Professor David Cutts is a Professor of Political Science at the University of Birmingham’s Department of Political Science and International Studies.
As Jo Swinson took to the stage in a TV studio in Sheffield for the leaders’ Question Time event, she probably knew that her party faced the all too familiar electoral challenges that had bedevilled her predecessors for decades. The phoney war of the unofficial campaign had seen thousands of Focus/In Touch newsletters, with their countless constituency surveys, all adorned with the face of the new leader and the occasional mystifying bar chart showing that “only the Lib Dems can win here”.
Swinson began the campaign with the bold claim she was setting out to become the prime minister. Yet, no more than a few weeks later, a much more defensive (and familiar) strategy has emerged. The third party in a system designed to cope with two, always seems to be defined in relation to the others, picking up contingent votes of defectors from one party, and tactical converts from another. This should hardly surprise Liberal Democrats but yet again the party seems to have been caught on the hop.
The manifesto, launched in a London nightclub, encapsulated the challenges the Liberal Democrats face in carving out a distinctive space for themselves in the political arena. The drive for popular and distinctive policies too often appears secondary to the challenge of actually proving the party’s relevance to the general public.
Essentially, the Lib Dems gambled that the 2019 election was about – and only about – the UK’s exit from the EU. The policy package in the manifesto seems secondary to the party’s pledge to “Stop Brexit”. The clear hope was that by designing a raft of policies around this single issue, the party could capitalise on significant remainer support.

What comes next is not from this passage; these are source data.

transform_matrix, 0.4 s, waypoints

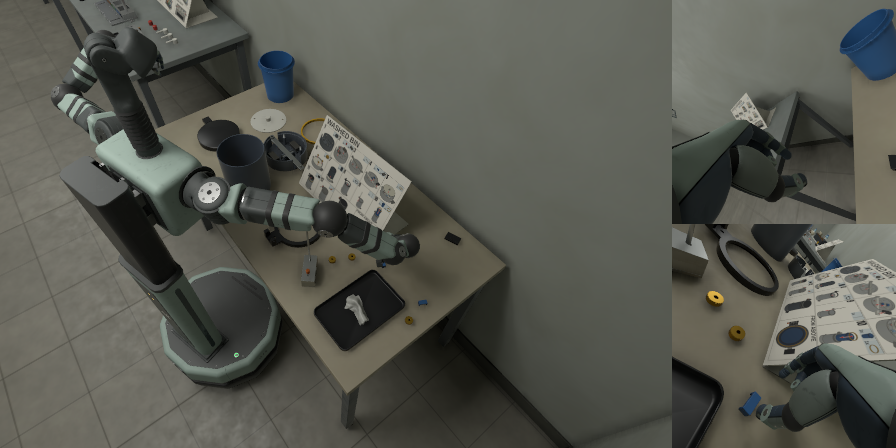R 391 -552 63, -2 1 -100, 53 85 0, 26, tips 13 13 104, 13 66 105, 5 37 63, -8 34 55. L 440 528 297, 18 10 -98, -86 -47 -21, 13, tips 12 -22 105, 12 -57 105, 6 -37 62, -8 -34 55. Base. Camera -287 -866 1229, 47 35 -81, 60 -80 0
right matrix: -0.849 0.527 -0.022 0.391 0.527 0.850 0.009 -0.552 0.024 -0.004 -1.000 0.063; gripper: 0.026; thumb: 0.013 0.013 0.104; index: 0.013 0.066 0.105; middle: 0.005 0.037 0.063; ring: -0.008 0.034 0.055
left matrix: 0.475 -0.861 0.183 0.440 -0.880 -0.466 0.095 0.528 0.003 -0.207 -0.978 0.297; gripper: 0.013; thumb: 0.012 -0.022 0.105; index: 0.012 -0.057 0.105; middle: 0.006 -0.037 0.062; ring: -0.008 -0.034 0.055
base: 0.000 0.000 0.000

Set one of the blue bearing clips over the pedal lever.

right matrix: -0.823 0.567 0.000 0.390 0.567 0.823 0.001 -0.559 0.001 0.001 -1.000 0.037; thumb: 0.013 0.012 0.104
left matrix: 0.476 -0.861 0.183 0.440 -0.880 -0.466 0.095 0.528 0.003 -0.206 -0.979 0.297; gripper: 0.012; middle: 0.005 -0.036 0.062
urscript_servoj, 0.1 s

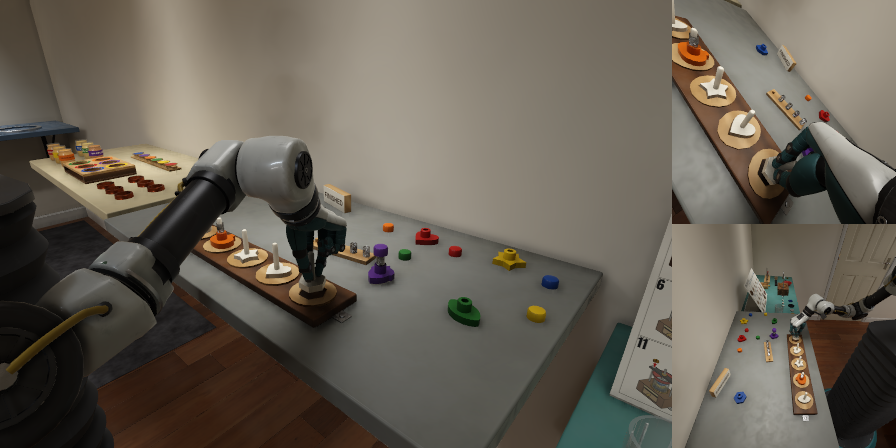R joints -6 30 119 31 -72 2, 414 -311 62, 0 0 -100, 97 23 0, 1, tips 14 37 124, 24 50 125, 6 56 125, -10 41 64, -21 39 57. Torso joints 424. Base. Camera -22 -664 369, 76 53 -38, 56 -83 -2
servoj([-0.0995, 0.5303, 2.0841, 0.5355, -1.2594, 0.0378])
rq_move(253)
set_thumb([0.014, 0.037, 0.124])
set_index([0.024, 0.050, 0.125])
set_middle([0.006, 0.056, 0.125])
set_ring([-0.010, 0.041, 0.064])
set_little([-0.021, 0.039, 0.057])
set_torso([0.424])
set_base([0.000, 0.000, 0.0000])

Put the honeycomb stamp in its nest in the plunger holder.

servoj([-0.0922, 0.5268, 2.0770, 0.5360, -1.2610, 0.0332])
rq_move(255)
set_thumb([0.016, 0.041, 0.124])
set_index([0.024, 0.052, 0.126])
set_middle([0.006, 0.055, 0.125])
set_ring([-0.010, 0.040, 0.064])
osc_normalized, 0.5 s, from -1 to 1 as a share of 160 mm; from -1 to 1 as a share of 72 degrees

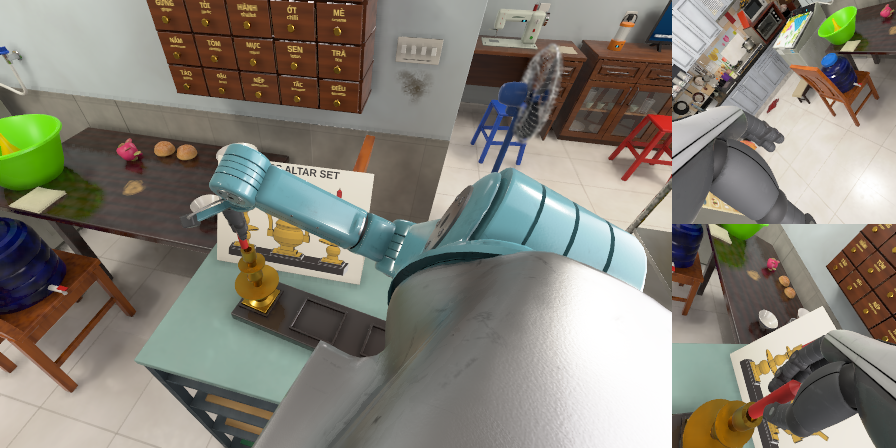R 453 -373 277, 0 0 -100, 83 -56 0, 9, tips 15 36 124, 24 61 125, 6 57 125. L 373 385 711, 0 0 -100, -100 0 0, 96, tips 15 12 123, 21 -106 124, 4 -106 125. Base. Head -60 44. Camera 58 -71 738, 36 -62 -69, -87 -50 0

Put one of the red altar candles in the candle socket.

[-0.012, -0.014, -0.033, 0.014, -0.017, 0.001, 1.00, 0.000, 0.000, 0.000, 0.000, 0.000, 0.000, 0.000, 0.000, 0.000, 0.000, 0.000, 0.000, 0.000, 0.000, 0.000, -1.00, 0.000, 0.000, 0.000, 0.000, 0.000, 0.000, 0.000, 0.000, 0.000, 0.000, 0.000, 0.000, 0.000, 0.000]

The signs from the 2019 local and European elections were promising. Nevertheless, this general election campaign – like most before it – has failed to follow the preordained script and the Liberal Democrats have found it hard to cut through to the 48%.
In the Brexit election that might or might not be, even fervent remainers may decide to cast their vote on other issues, or for other parties that might stand a better chance of winning in their local constituency.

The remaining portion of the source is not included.